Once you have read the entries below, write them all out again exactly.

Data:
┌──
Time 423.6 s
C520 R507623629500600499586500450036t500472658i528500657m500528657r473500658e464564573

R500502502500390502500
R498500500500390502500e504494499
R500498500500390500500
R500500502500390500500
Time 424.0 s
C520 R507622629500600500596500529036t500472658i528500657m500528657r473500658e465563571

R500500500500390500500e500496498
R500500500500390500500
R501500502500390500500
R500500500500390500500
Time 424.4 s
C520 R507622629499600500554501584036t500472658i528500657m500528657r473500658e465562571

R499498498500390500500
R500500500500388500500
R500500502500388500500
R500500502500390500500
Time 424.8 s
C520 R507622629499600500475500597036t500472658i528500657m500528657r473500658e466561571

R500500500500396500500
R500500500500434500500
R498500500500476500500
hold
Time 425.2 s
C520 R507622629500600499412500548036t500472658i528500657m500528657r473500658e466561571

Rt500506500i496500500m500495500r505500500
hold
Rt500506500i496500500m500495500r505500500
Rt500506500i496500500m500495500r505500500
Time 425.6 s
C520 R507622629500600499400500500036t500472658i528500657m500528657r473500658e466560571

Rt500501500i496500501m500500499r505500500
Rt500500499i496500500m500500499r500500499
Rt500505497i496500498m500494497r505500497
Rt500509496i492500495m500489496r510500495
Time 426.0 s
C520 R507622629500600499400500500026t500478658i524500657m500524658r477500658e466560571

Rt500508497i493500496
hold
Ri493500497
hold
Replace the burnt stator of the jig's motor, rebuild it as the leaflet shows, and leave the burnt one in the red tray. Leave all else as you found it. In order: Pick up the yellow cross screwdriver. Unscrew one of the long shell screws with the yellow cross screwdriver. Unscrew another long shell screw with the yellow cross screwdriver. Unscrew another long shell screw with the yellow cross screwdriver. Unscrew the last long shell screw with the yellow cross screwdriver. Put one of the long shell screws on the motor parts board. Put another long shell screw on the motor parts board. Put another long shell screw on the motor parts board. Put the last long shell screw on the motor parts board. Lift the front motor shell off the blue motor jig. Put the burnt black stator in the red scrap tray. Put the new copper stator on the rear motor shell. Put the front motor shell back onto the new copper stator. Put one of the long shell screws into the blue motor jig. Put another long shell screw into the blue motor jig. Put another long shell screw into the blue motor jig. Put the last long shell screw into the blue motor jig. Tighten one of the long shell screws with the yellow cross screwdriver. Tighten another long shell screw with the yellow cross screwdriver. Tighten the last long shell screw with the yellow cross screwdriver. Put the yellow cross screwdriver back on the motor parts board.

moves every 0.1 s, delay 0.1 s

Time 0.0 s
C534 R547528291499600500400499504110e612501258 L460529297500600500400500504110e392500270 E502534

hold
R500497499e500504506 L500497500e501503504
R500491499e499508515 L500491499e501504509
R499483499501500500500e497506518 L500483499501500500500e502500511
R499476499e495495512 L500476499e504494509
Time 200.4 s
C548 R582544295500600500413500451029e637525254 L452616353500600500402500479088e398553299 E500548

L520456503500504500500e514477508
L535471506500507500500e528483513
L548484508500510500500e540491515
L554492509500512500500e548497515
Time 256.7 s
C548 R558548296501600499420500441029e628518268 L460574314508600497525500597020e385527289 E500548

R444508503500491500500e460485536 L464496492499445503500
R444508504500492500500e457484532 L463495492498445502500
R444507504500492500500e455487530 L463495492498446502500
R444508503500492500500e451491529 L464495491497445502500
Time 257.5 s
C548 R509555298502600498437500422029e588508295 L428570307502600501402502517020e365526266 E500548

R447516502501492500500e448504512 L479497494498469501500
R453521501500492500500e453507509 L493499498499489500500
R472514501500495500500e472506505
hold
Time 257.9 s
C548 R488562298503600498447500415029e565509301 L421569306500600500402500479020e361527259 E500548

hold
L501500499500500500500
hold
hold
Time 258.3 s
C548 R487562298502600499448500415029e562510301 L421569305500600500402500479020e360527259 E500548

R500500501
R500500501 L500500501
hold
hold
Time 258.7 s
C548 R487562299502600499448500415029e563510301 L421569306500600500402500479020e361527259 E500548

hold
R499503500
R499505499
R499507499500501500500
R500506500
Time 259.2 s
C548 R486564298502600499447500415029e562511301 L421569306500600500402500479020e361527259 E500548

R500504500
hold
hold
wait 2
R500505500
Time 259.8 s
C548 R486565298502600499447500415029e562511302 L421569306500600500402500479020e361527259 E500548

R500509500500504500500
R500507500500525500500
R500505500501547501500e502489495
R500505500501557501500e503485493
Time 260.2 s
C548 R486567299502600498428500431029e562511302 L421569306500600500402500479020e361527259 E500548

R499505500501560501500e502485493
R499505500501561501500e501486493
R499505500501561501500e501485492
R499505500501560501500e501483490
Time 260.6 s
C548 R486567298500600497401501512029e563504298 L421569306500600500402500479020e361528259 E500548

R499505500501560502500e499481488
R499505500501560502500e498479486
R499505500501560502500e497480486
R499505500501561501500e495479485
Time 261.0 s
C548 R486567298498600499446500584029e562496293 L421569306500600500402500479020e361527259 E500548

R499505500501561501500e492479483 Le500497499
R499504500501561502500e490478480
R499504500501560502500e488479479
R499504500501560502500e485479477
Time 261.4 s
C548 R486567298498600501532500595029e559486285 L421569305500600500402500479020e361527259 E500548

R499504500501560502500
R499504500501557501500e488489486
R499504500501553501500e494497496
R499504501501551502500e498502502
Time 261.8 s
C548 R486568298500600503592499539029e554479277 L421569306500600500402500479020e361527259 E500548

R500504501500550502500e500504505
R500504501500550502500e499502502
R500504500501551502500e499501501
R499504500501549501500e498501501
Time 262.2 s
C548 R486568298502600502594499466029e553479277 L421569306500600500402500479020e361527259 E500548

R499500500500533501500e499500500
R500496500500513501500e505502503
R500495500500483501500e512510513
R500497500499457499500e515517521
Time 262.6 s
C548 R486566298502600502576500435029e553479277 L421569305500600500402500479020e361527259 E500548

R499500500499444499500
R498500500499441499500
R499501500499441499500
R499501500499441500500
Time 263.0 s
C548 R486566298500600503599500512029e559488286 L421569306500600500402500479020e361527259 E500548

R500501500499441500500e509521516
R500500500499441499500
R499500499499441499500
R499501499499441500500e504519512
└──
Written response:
Time 423.6 s
C520 R507623629500600499586500450036t500472658i528500657m500528657r473500658e464564573

R500502502500390502500
R498500500500390502500e504494499
R500498500500390500500
R500500502500390500500
Time 424.0 s
C520 R507622629500600500596500529036t500472658i528500657m500528657r473500658e465563571

R500500500500390500500e500496498
R500500500500390500500
R501500502500390500500
R500500500500390500500
Time 424.4 s
C520 R507622629499600500554501584036t500472658i528500657m500528657r473500658e465562571

R499498498500390500500
R500500500500388500500
R500500502500388500500
R500500502500390500500
Time 424.8 s
C520 R507622629499600500475500597036t500472658i528500657m500528657r473500658e466561571

R500500500500396500500
R500500500500434500500
R498500500500476500500
hold
Time 425.2 s
C520 R507622629500600499412500548036t500472658i528500657m500528657r473500658e466561571

Rt500506500i496500500m500495500r505500500
hold
Rt500506500i496500500m500495500r505500500
Rt500506500i496500500m500495500r505500500
Time 425.6 s
C520 R507622629500600499400500500036t500472658i528500657m500528657r473500658e466560571

Rt500501500i496500501m500500499r505500500
Rt500500499i496500500m500500499r500500499
Rt500505497i496500498m500494497r505500497
Rt500509496i492500495m500489496r510500495
Time 426.0 s
C520 R507622629500600499400500500026t500478658i524500657m500524658r477500658e466560571

Rt500508497i493500496
hold
Ri493500497
hold
Replace the burnt stator of the jig's motor, rebuild it as the leaflet shows, and leave the burnt one in the red tray. Leave all else as you found it. In order: Pick up the yellow cross screwdriver. Unscrew one of the long shell screws with the yellow cross screwdriver. Unscrew another long shell screw with the yellow cross screwdriver. Unscrew another long shell screw with the yellow cross screwdriver. Unscrew the last long shell screw with the yellow cross screwdriver. Put one of the long shell screws on the motor parts board. Put another long shell screw on the motor parts board. Put another long shell screw on the motor parts board. Put the last long shell screw on the motor parts board. Lift the front motor shell off the blue motor jig. Put the burnt black stator in the red scrap tray. Put the new copper stator on the rear motor shell. Put the front motor shell back onto the new copper stator. Put one of the long shell screws into the blue motor jig. Put another long shell screw into the blue motor jig. Put another long shell screw into the blue motor jig. Put the last long shell screw into the blue motor jig. Tighten one of the long shell screws with the yellow cross screwdriver. Tighten another long shell screw with the yellow cross screwdriver. Tighten the last long shell screw with the yellow cross screwdriver. Put the yellow cross screwdriver back on the motor parts board.

moves every 0.1 s, delay 0.1 s

Time 0.0 s
C534 R547528291499600500400499504110e612501258 L460529297500600500400500504110e392500270 E502534

hold
R500497499e500504506 L500497500e501503504
R500491499e499508515 L500491499e501504509
R499483499501500500500e497506518 L500483499501500500500e502500511
R499476499e495495512 L500476499e504494509
Time 200.4 s
C548 R582544295500600500413500451029e637525254 L452616353500600500402500479088e398553299 E500548

L520456503500504500500e514477508
L535471506500507500500e528483513
L548484508500510500500e540491515
L554492509500512500500e548497515
Time 256.7 s
C548 R558548296501600499420500441029e628518268 L460574314508600497525500597020e385527289 E500548

R444508503500491500500e460485536 L464496492499445503500
R444508504500492500500e457484532 L463495492498445502500
R444507504500492500500e455487530 L463495492498446502500
R444508503500492500500e451491529 L464495491497445502500
Time 257.5 s
C548 R509555298502600498437500422029e588508295 L428570307502600501402502517020e365526266 E500548

R447516502501492500500e448504512 L479497494498469501500
R453521501500492500500e453507509 L493499498499489500500
R472514501500495500500e472506505
hold
Time 257.9 s
C548 R488562298503600498447500415029e565509301 L421569306500600500402500479020e361527259 E500548

hold
L501500499500500500500
hold
hold
Time 258.3 s
C548 R487562298502600499448500415029e562510301 L421569305500600500402500479020e360527259 E500548

R500500501
R500500501 L500500501
hold
hold
Time 258.7 s
C548 R487562299502600499448500415029e563510301 L421569306500600500402500479020e361527259 E500548

hold
R499503500
R499505499
R499507499500501500500
R500506500
Time 259.2 s
C548 R486564298502600499447500415029e562511301 L421569306500600500402500479020e361527259 E500548

R500504500
hold
hold
wait 2
R500505500
Time 259.8 s
C548 R486565298502600499447500415029e562511302 L421569306500600500402500479020e361527259 E500548

R500509500500504500500
R500507500500525500500
R500505500501547501500e502489495
R500505500501557501500e503485493
Time 260.2 s
C548 R486567299502600498428500431029e562511302 L421569306500600500402500479020e361527259 E500548

R499505500501560501500e502485493
R499505500501561501500e501486493
R499505500501561501500e501485492
R499505500501560501500e501483490
Time 260.6 s
C548 R486567298500600497401501512029e563504298 L421569306500600500402500479020e361528259 E500548

R499505500501560502500e499481488
R499505500501560502500e498479486
R499505500501560502500e497480486
R499505500501561501500e495479485
Time 261.0 s
C548 R486567298498600499446500584029e562496293 L421569306500600500402500479020e361527259 E500548

R499505500501561501500e492479483 Le500497499
R499504500501561502500e490478480
R499504500501560502500e488479479
R499504500501560502500e485479477
Time 261.4 s
C548 R486567298498600501532500595029e559486285 L421569305500600500402500479020e361527259 E500548

R499504500501560502500
R499504500501557501500e488489486
R499504500501553501500e494497496
R499504501501551502500e498502502
Time 261.8 s
C548 R486568298500600503592499539029e554479277 L421569306500600500402500479020e361527259 E500548

R500504501500550502500e500504505
R500504501500550502500e499502502
R500504500501551502500e499501501
R499504500501549501500e498501501
Time 262.2 s
C548 R486568298502600502594499466029e553479277 L421569306500600500402500479020e361527259 E500548

R499500500500533501500e499500500
R500496500500513501500e505502503
R500495500500483501500e512510513
R500497500499457499500e515517521
Time 262.6 s
C548 R486566298502600502576500435029e553479277 L421569305500600500402500479020e361527259 E500548

R499500500499444499500
R498500500499441499500
R499501500499441499500
R499501500499441500500
Time 263.0 s
C548 R486566298500600503599500512029e559488286 L421569306500600500402500479020e361527259 E500548

R500501500499441500500e509521516
R500500500499441499500
R499500499499441499500
R499501499499441500500e504519512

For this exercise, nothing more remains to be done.